I have a four-day weekend, and it's fabulous. So far I've done something, and something else. Whatever those things were, they gave me a nice glow of accomplishment. The weather is hot, with a good breeze to keep the skeeters off. We have Mexican pineapple pop and vanilla ice cream. Life is good.
We've been working on a job list for the hired man, a nice young fellow who is a friend of someone in the garden club. I want him to take the tall ladder and tack up some plastic over the exposed insulation in the entryway. So I go to the gym to gather materials. Roll of visqueen, check. Staple gun is harder. We have six or 10 of the things, and boxes and boxes of various sizes and shapes of staples. We have so many because I collect tools because I lose tools and because I like tools. (If you have a dozen hammers, you can probably find one when you need it even if the idiot who last used it didn't put it away.) I buy them at estate and yard sales because cheapness is wired into my genes, and because hippies
never buy anything new (it's just wrong).

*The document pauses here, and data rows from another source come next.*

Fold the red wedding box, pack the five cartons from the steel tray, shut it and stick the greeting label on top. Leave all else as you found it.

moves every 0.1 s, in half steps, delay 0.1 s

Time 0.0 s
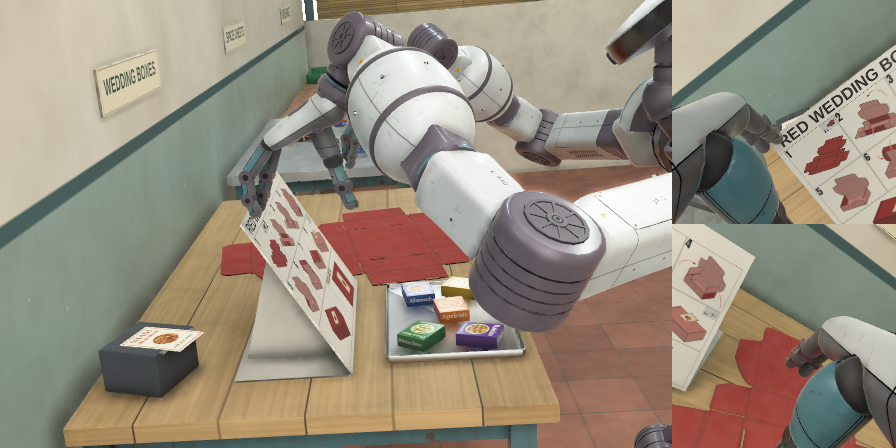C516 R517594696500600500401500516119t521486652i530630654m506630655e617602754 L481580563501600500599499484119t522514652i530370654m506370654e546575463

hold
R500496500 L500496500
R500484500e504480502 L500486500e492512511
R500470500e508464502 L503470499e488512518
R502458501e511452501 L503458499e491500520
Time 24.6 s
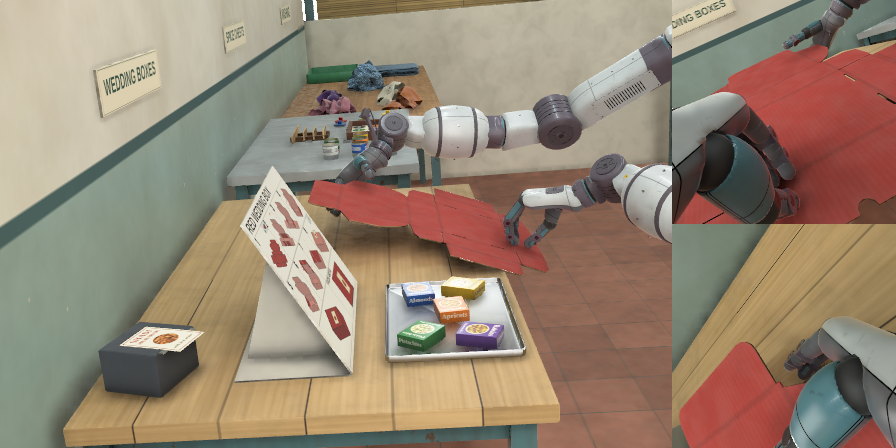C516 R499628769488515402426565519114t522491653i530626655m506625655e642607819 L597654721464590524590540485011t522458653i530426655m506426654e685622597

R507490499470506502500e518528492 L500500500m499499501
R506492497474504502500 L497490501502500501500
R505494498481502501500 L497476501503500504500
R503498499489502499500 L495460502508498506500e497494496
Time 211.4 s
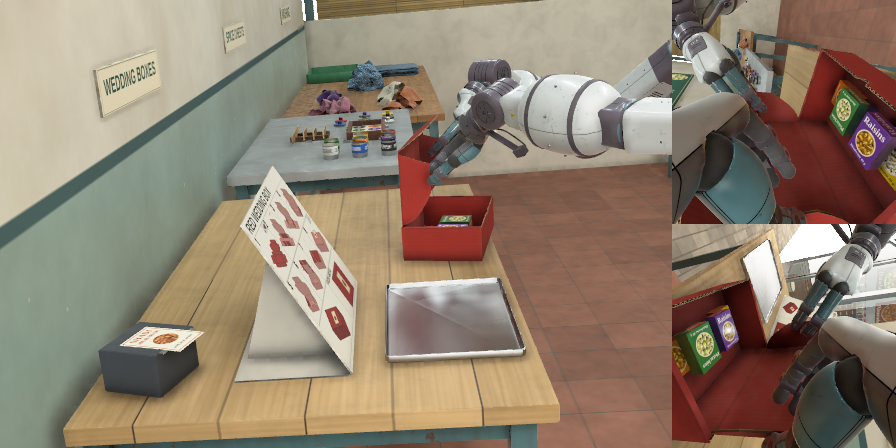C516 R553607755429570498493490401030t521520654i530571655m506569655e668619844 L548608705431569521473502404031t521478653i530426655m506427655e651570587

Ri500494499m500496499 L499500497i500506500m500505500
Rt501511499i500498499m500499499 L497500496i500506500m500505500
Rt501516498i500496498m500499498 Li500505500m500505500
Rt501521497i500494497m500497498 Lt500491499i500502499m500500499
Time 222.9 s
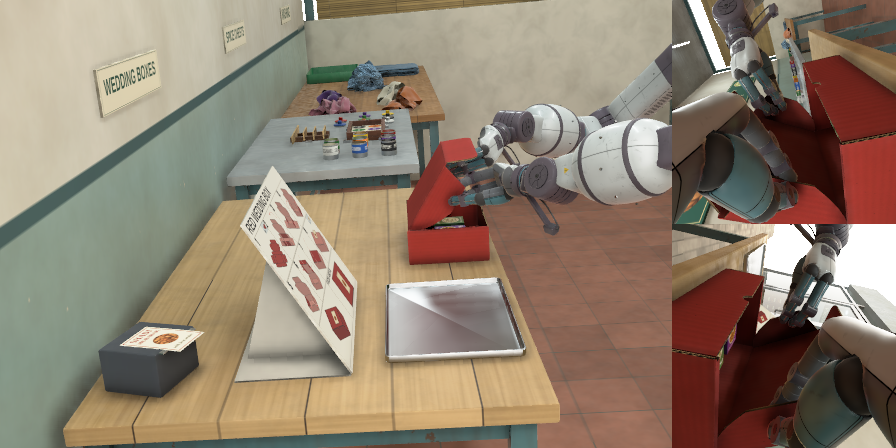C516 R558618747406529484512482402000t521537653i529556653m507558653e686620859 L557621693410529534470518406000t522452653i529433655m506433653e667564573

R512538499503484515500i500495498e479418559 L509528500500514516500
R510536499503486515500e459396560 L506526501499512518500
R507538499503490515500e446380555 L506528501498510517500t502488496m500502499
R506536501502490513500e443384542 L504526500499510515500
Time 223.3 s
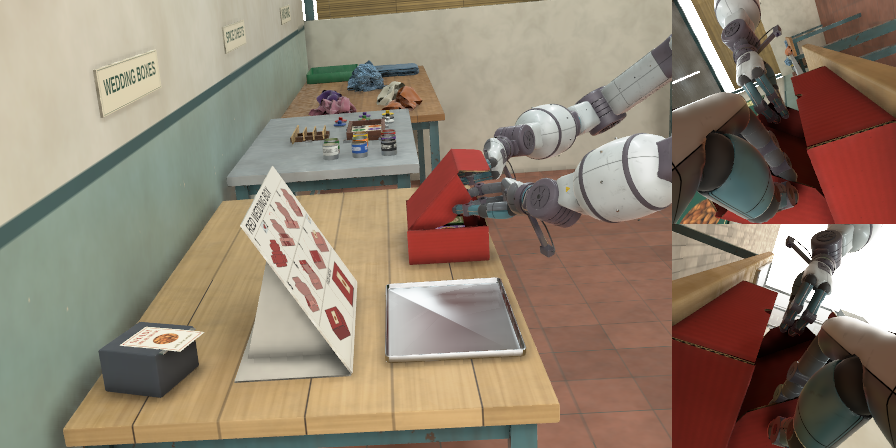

The red staple gun, our top machine for probably 20 years, has thrown a spring and we can't find the spring. OK. The hammer stapler died during the reroofing of the barn. Can't find even the carcass. There's a big silver one that looks good. It's an Arrow, though, and I don't see any Arrow staples. Plus I can't figure out how to put the staples in. If you've ever had a staple gun, you know how it is. There is no standardization among staplers. Some of them have floppy levers on the bottom, some have swiveling panels at the front, and some have to be opened with a hammer and are then very hard to close. I turn the thing around in my hands, poking at protuberances and twisting panels.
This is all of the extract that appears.